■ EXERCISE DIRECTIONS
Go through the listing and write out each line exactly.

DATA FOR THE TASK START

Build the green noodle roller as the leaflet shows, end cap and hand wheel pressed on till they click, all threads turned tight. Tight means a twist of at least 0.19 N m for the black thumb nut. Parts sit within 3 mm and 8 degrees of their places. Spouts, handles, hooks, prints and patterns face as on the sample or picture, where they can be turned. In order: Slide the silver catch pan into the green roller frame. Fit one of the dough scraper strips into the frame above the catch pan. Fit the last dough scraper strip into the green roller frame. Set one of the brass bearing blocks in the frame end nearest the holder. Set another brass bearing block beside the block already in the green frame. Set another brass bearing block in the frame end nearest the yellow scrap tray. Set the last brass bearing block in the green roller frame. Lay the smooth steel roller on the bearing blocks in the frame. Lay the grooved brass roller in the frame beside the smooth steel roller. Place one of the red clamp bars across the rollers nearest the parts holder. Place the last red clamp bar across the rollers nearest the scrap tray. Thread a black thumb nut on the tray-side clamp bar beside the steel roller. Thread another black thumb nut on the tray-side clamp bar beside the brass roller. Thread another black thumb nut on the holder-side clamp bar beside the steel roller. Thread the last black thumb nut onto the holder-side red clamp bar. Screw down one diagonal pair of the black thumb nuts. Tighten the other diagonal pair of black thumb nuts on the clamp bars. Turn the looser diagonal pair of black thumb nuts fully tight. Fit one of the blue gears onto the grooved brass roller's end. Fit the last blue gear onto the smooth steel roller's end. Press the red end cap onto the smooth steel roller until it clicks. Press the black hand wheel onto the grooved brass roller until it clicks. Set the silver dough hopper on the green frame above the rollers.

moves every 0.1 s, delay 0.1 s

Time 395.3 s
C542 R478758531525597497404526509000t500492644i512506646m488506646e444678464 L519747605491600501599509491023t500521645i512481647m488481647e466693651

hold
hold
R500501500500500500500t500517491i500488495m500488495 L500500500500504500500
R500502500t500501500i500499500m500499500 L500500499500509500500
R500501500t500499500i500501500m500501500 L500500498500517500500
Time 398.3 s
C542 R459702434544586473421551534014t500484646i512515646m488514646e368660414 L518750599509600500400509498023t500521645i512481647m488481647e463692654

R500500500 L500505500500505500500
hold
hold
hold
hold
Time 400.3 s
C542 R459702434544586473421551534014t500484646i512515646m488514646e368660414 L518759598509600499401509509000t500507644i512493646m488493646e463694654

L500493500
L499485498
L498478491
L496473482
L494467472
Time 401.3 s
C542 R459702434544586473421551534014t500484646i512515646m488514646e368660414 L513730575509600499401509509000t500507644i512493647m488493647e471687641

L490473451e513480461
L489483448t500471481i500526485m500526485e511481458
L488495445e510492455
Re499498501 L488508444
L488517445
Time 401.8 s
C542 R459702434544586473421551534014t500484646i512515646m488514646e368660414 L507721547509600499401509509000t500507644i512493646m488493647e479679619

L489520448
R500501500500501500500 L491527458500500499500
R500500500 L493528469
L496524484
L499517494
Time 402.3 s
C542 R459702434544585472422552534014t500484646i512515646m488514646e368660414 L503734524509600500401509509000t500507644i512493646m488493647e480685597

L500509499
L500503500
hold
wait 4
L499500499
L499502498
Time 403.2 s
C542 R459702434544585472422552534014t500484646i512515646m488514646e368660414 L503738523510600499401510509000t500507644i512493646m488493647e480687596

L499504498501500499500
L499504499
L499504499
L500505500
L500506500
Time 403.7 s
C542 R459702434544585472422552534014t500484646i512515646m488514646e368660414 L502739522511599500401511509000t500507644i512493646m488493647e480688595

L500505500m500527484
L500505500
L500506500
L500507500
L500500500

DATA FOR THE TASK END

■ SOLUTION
Build the green noodle roller as the leaflet shows, end cap and hand wheel pressed on till they click, all threads turned tight. Tight means a twist of at least 0.19 N m for the black thumb nut. Parts sit within 3 mm and 8 degrees of their places. Spouts, handles, hooks, prints and patterns face as on the sample or picture, where they can be turned. In order: Slide the silver catch pan into the green roller frame. Fit one of the dough scraper strips into the frame above the catch pan. Fit the last dough scraper strip into the green roller frame. Set one of the brass bearing blocks in the frame end nearest the holder. Set another brass bearing block beside the block already in the green frame. Set another brass bearing block in the frame end nearest the yellow scrap tray. Set the last brass bearing block in the green roller frame. Lay the smooth steel roller on the bearing blocks in the frame. Lay the grooved brass roller in the frame beside the smooth steel roller. Place one of the red clamp bars across the rollers nearest the parts holder. Place the last red clamp bar across the rollers nearest the scrap tray. Thread a black thumb nut on the tray-side clamp bar beside the steel roller. Thread another black thumb nut on the tray-side clamp bar beside the brass roller. Thread another black thumb nut on the holder-side clamp bar beside the steel roller. Thread the last black thumb nut onto the holder-side red clamp bar. Screw down one diagonal pair of the black thumb nuts. Tighten the other diagonal pair of black thumb nuts on the clamp bars. Turn the looser diagonal pair of black thumb nuts fully tight. Fit one of the blue gears onto the grooved brass roller's end. Fit the last blue gear onto the smooth steel roller's end. Press the red end cap onto the smooth steel roller until it clicks. Press the black hand wheel onto the grooved brass roller until it clicks. Set the silver dough hopper on the green frame above the rollers.

moves every 0.1 s, delay 0.1 s

Time 395.3 s
C542 R478758531525597497404526509000t500492644i512506646m488506646e444678464 L519747605491600501599509491023t500521645i512481647m488481647e466693651

hold
hold
R500501500500500500500t500517491i500488495m500488495 L500500500500504500500
R500502500t500501500i500499500m500499500 L500500499500509500500
R500501500t500499500i500501500m500501500 L500500498500517500500
Time 398.3 s
C542 R459702434544586473421551534014t500484646i512515646m488514646e368660414 L518750599509600500400509498023t500521645i512481647m488481647e463692654

R500500500 L500505500500505500500
hold
hold
hold
hold
Time 400.3 s
C542 R459702434544586473421551534014t500484646i512515646m488514646e368660414 L518759598509600499401509509000t500507644i512493646m488493646e463694654

L500493500
L499485498
L498478491
L496473482
L494467472
Time 401.3 s
C542 R459702434544586473421551534014t500484646i512515646m488514646e368660414 L513730575509600499401509509000t500507644i512493647m488493647e471687641

L490473451e513480461
L489483448t500471481i500526485m500526485e511481458
L488495445e510492455
Re499498501 L488508444
L488517445
Time 401.8 s
C542 R459702434544586473421551534014t500484646i512515646m488514646e368660414 L507721547509600499401509509000t500507644i512493646m488493647e479679619

L489520448
R500501500500501500500 L491527458500500499500
R500500500 L493528469
L496524484
L499517494
Time 402.3 s
C542 R459702434544585472422552534014t500484646i512515646m488514646e368660414 L503734524509600500401509509000t500507644i512493646m488493647e480685597

L500509499
L500503500
hold
wait 4
L499500499
L499502498
Time 403.2 s
C542 R459702434544585472422552534014t500484646i512515646m488514646e368660414 L503738523510600499401510509000t500507644i512493646m488493647e480687596

L499504498501500499500
L499504499
L499504499
L500505500
L500506500
Time 403.7 s
C542 R459702434544585472422552534014t500484646i512515646m488514646e368660414 L502739522511599500401511509000t500507644i512493646m488493647e480688595

L500505500m500527484
L500505500
L500506500
L500507500
L500500500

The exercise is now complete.